“I don’t like politics.”
It’s an odd thing for The Gazette’s city hall reporter to say, but Linda Gyulai explains: her motivations are journalistic, not political. She’s not out there to sabotage the mayor (even though many on both sides of the aisle at city hall may think so). She’s not out there to stir up controversy. She’s out there to explain to people what goes on in their municipal government, both the things they want the world to know about and the things they’d rather keep secret.
If it means she ruffles a few feathers along the way, that’s part of the job. She doesn’t take it personally.

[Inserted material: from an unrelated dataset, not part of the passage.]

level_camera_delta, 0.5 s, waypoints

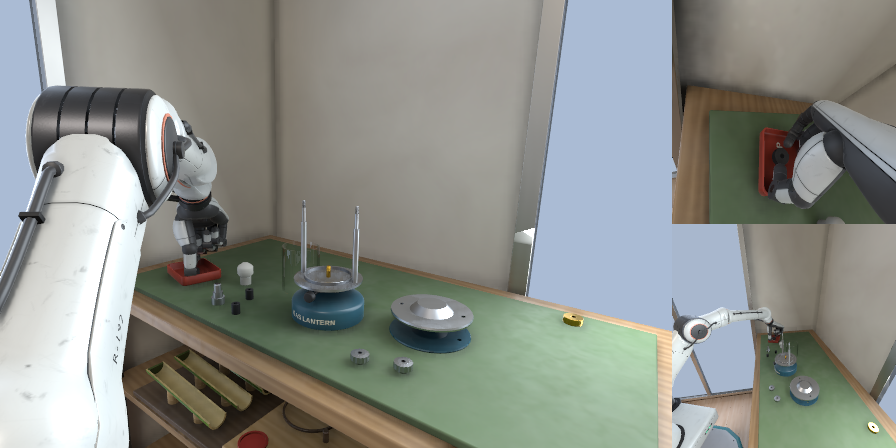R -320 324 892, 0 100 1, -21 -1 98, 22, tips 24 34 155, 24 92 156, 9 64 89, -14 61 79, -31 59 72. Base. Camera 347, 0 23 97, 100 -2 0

And if it wins her some awards, that’s just a bonus.
A week to remember
On May 27, Gyulai put on a fancy black dress, and travelled to Rideau Hall in Ottawa as an invited guest of the governor-general. The Gazette, along with other high-profile news organizations, had been nominated for the prestigious Michener Award for public-service journalism. Unlike most journalism awards, the Michener is awarded to the publication or news outlet instead of the individual journalist. But The Gazette was nominated for Gyulai’s investigations into Montreal’s water meter contract, and Gyulai gave a speech as one of the nominees.
After the nominees had given their speeches, each case seeming particularly worthy of the award, foundation president Russell Mills tore open an envelope and read out the name of the winner.
No one was more surprised than Gyulai when he read out “The Gazette.”
“I sat there for a long time in shock,” she told me during a recent chat at our office. She said the CPAC video of the presentation didn’t show her patting her chest with her hand, unable to accept that her reporting had won such a prestigious award.
Publisher and Editor-in-Chief Alan Allnutt gave the acceptance speech, and Gyulai was invited on stage to snap some photos with the governor-general.
The next day, back in Montreal, Gyulai entered the Gazette newsroom to an enthusiastic standing ovation from her coworkers.
“It was an overwhelming response,” she said. People were emailing her and calling her. Old high school classmates were looking her up on Facebook. “I’ve never felt so supported and encouraged.”
The next night, at the annual conference of the Canadian Association of Journalists, conveniently being held in Montreal this year, Gyulai put on another fancy black dress and sat in the audience, only to be stunned again when she learned she’d won her second award in three days for her reporting on the water meter contract. Though the CAJ awards had many winners that night, her name was first on that list, and her award was arguably the most prestigious of them.
The previous two years, Gyulai had been nominated for National Newspaper Awards (considered the most prestigious of awards for newspaper journalists in Canada) – in 2008 for a feature on Montreal’s water system (somewhat ironically in retrospect), and in 2009 for a short feature about traffic cones. The latter resulted in some teasing from coworkers who thought it funny that the most recognized story of her career might have been one explaining the history of an orange cone. She didn’t win either time, leaving her CV as “nationally award-nominated journalist” until the Michener prize last month.
Gyulai was quick to point out in her post-win quotes to her own newspaper, and to me, that this award should be shared with her colleagues who supported her work, and other journalists who keep hacking at the brick walls that separate them from the truth.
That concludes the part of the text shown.